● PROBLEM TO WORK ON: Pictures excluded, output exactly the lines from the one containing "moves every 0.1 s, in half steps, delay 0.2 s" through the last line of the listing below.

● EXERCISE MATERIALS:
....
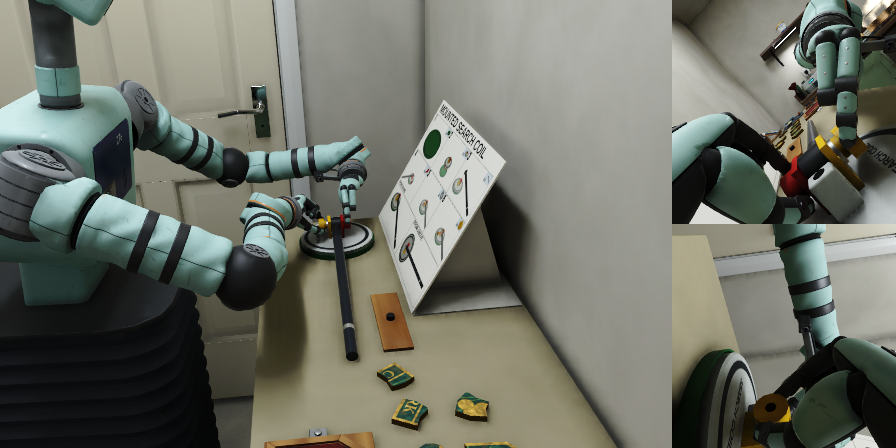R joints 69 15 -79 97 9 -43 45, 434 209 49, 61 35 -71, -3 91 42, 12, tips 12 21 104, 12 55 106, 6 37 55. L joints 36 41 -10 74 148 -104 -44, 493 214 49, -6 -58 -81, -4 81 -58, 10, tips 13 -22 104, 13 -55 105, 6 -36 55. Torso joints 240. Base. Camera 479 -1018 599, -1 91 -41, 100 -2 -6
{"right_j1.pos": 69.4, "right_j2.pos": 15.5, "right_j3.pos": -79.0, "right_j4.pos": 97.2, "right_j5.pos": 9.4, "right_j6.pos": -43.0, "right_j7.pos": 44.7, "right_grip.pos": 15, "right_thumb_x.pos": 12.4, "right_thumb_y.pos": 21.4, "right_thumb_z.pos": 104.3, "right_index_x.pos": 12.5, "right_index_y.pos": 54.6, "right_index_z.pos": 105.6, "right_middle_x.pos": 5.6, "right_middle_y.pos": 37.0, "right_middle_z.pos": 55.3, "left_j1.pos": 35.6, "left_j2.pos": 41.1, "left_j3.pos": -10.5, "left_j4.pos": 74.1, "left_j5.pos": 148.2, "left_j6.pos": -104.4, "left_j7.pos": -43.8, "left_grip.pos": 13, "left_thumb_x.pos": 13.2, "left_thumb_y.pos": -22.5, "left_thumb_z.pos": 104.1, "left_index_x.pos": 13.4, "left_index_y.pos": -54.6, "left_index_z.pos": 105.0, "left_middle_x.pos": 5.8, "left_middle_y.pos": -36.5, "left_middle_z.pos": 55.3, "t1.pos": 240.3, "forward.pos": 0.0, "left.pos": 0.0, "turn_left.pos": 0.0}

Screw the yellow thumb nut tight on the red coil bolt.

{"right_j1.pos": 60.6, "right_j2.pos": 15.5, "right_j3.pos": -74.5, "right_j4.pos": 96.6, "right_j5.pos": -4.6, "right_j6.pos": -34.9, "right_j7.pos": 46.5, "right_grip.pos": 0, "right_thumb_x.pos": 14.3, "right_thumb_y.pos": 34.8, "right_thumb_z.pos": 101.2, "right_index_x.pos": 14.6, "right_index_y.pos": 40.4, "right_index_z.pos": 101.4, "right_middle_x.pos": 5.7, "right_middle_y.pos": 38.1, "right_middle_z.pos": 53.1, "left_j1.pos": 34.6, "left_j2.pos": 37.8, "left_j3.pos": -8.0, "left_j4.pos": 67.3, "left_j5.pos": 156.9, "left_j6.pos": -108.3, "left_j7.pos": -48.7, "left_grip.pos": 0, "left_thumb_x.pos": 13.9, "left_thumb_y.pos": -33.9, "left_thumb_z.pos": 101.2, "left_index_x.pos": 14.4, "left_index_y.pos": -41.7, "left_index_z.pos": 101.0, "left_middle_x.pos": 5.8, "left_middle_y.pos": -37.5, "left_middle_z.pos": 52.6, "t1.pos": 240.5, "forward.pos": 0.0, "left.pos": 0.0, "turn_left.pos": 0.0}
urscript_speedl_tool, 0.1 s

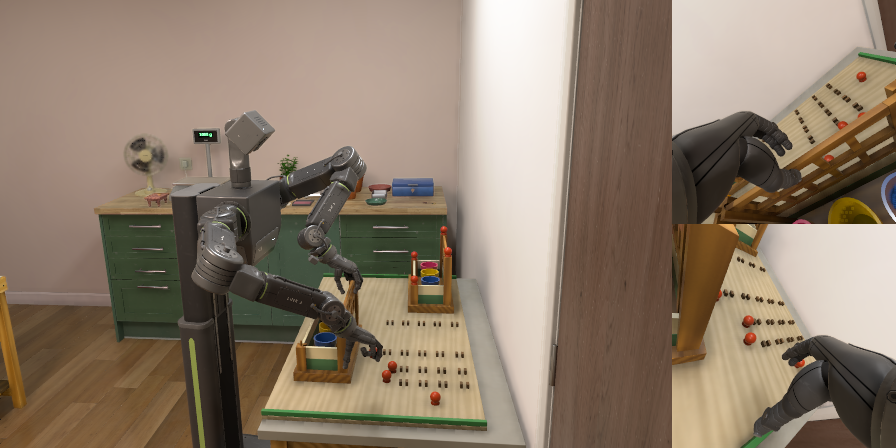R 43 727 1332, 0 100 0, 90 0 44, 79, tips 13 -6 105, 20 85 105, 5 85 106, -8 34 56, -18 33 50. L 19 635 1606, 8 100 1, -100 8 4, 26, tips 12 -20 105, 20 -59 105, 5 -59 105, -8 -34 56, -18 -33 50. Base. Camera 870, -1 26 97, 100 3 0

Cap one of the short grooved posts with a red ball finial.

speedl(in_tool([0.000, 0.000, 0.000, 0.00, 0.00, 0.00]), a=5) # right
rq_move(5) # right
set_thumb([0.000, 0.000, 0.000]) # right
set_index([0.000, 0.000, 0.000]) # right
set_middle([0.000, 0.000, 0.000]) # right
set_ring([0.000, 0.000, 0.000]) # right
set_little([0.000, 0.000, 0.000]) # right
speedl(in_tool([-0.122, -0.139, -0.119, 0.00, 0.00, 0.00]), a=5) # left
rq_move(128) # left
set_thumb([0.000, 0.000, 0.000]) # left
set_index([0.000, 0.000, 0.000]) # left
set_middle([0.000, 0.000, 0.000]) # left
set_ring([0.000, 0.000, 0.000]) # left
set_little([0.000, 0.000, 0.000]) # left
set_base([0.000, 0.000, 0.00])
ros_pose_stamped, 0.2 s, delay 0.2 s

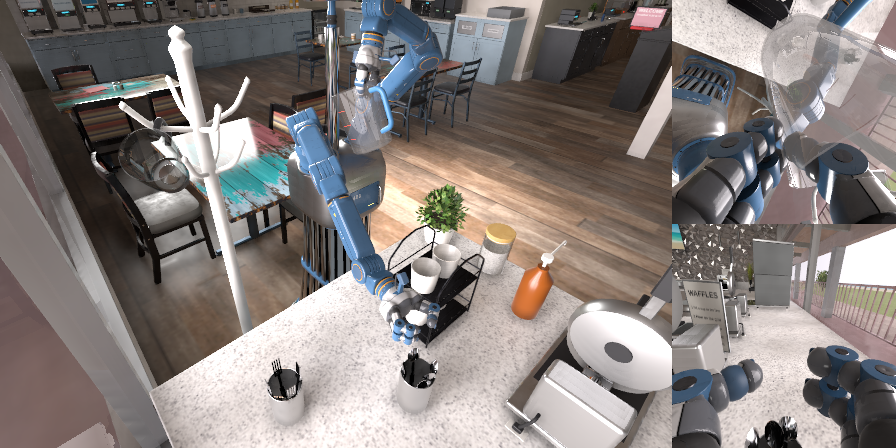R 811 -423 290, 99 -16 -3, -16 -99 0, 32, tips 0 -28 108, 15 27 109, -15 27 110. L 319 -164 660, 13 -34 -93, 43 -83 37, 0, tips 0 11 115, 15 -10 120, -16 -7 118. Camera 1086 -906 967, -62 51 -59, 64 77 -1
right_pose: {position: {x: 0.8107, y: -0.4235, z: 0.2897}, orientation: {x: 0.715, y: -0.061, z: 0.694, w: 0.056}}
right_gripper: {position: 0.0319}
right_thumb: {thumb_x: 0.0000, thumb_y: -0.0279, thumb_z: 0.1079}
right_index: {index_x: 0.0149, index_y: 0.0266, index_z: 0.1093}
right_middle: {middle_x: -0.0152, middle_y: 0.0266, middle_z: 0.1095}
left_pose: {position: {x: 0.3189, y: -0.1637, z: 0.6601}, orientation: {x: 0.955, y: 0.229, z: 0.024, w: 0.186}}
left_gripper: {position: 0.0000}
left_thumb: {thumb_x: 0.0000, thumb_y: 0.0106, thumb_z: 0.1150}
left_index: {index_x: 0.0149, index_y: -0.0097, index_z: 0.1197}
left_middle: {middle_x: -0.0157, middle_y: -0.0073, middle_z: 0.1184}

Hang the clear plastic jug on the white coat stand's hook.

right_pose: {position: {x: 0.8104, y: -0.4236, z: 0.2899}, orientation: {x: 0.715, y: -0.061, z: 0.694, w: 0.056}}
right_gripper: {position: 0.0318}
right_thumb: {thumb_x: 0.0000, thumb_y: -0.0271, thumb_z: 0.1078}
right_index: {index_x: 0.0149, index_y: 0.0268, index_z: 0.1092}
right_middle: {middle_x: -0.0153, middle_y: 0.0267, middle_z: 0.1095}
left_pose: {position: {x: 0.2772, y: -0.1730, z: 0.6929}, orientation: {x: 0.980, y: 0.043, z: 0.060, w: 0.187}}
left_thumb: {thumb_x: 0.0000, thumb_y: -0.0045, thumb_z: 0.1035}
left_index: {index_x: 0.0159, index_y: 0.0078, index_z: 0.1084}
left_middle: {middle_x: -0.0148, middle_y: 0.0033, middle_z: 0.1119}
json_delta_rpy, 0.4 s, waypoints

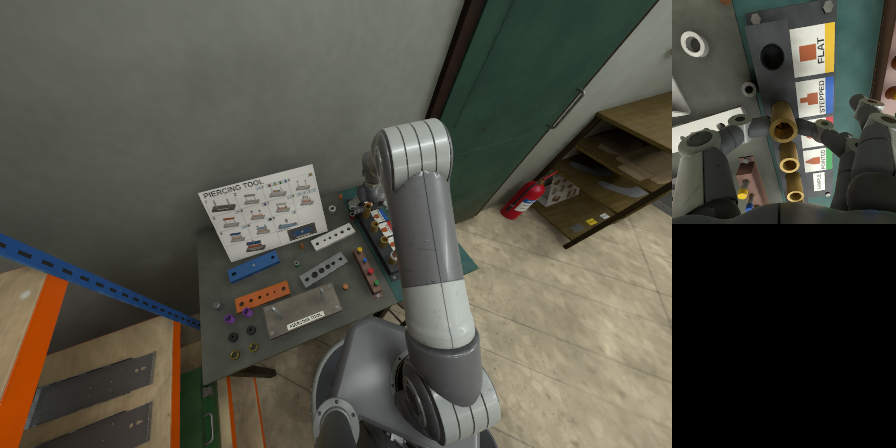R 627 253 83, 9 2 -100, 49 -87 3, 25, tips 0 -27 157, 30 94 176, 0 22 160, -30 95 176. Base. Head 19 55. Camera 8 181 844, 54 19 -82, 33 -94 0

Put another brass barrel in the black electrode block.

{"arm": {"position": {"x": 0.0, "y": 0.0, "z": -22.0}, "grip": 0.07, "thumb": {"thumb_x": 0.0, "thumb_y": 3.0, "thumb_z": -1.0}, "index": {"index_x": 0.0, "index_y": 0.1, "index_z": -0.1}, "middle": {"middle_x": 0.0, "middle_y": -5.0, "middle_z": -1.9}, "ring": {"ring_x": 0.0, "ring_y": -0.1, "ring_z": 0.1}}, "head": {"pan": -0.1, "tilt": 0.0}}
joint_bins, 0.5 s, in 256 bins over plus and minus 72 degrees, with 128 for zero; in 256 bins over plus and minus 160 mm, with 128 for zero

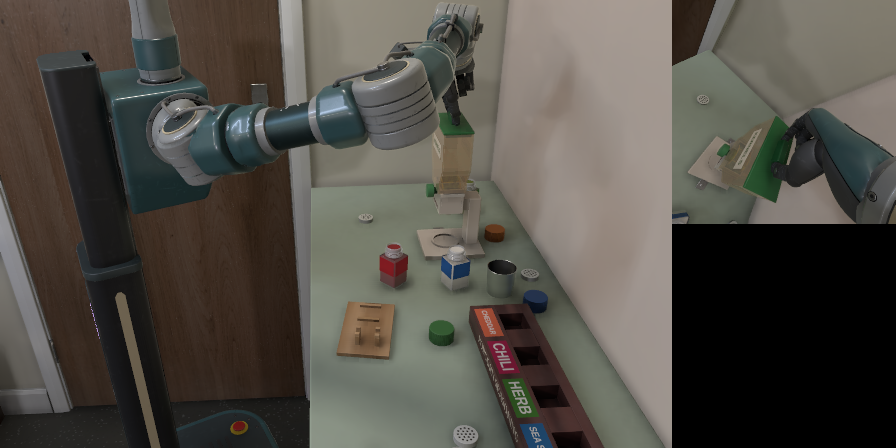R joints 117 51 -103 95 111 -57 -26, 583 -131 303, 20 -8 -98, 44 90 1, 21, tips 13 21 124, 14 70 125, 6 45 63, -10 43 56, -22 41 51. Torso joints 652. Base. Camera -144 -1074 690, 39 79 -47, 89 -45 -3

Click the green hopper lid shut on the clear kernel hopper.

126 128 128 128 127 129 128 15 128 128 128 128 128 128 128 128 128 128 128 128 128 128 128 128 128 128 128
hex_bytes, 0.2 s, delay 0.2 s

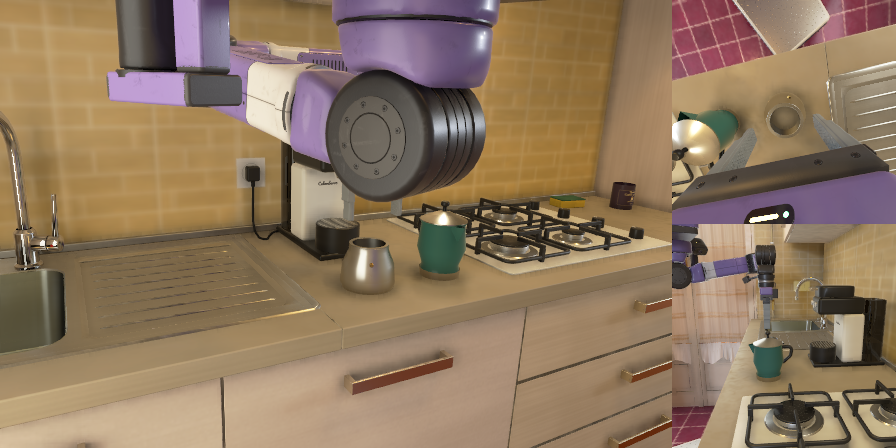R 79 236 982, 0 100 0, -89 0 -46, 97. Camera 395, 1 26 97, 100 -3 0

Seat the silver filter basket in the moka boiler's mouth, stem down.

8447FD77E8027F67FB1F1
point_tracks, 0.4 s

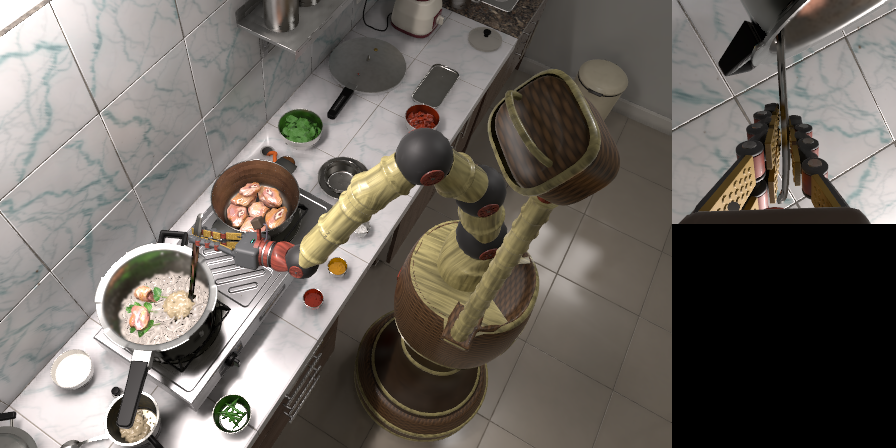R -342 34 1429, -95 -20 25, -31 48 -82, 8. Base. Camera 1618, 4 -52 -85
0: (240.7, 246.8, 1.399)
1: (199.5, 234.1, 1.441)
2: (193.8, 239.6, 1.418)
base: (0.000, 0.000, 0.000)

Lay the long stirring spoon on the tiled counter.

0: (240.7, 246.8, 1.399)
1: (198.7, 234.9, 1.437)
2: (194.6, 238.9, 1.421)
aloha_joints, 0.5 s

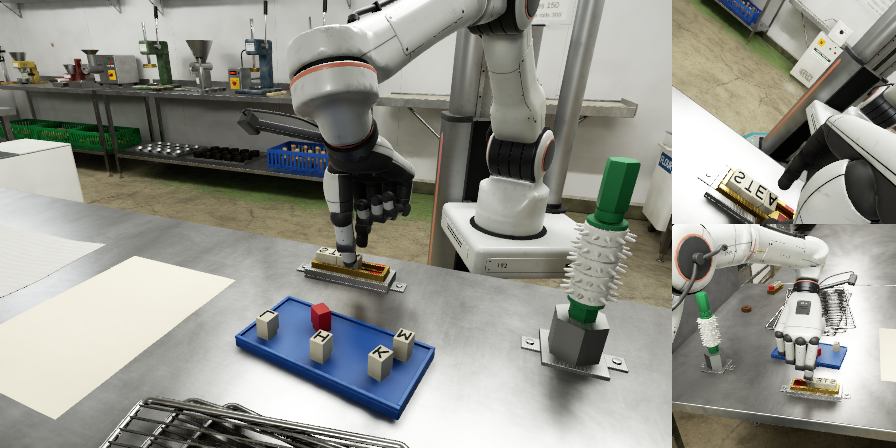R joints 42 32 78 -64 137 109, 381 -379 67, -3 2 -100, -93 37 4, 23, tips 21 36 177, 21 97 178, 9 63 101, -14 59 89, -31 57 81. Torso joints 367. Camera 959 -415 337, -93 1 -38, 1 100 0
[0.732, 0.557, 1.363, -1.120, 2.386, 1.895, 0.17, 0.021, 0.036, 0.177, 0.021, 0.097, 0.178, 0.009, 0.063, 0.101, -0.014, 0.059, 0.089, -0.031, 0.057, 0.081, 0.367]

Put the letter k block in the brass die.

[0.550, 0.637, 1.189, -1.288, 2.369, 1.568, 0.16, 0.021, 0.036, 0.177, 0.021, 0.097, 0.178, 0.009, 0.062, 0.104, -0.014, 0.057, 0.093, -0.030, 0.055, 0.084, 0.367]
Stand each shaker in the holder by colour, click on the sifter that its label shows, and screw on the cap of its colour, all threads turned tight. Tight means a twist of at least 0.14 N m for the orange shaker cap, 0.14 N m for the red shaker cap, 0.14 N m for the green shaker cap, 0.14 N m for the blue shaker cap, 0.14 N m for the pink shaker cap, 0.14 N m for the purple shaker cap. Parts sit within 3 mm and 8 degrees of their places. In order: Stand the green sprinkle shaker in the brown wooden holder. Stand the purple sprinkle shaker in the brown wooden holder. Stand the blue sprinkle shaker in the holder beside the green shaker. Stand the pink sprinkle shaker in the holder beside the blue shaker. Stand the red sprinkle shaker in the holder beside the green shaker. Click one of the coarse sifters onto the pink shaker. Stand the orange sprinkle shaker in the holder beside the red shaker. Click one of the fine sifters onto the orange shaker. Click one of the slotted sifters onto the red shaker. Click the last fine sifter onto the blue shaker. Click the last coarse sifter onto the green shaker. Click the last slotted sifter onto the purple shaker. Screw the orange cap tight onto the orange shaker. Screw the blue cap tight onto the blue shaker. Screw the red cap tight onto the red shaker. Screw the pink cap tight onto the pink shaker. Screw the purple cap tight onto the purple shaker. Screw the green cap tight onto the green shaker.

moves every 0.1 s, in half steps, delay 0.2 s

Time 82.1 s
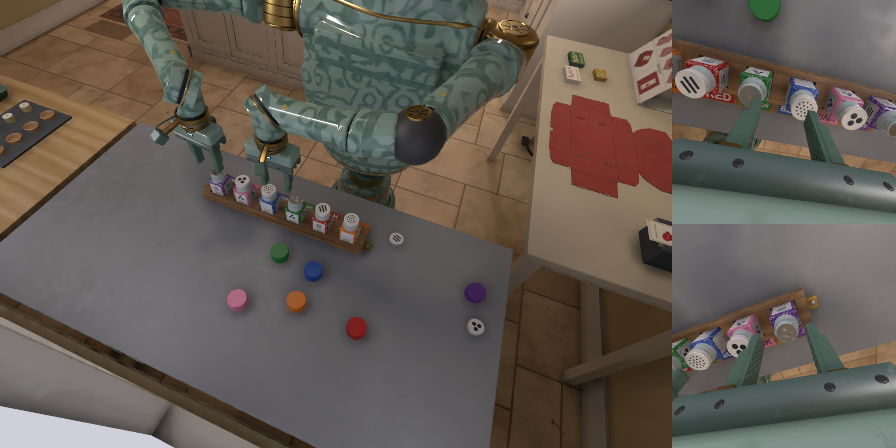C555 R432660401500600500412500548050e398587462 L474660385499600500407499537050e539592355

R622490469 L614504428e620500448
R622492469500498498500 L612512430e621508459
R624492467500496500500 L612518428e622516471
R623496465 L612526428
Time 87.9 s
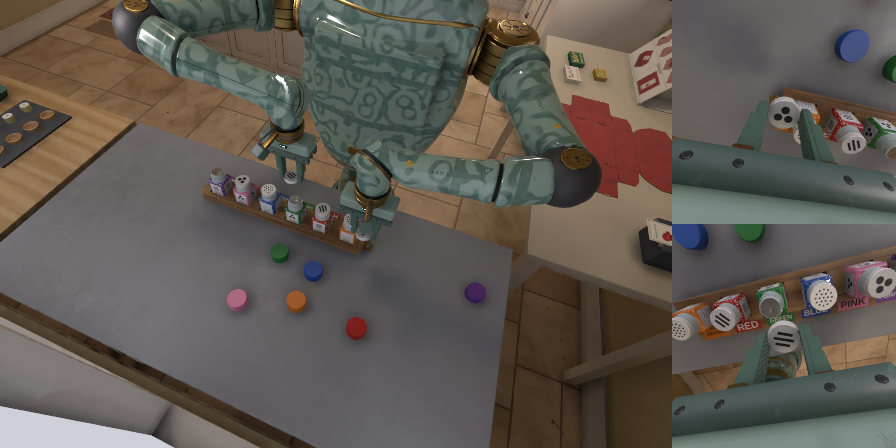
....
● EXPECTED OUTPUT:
moves every 0.1 s, in half steps, delay 0.2 s

Time 82.1 s
C555 R432660401500600500412500548050e398587462 L474660385499600500407499537050e539592355

R622490469 L614504428e620500448
R622492469500498498500 L612512430e621508459
R624492467500496500500 L612518428e622516471
R623496465 L612526428
Time 87.9 s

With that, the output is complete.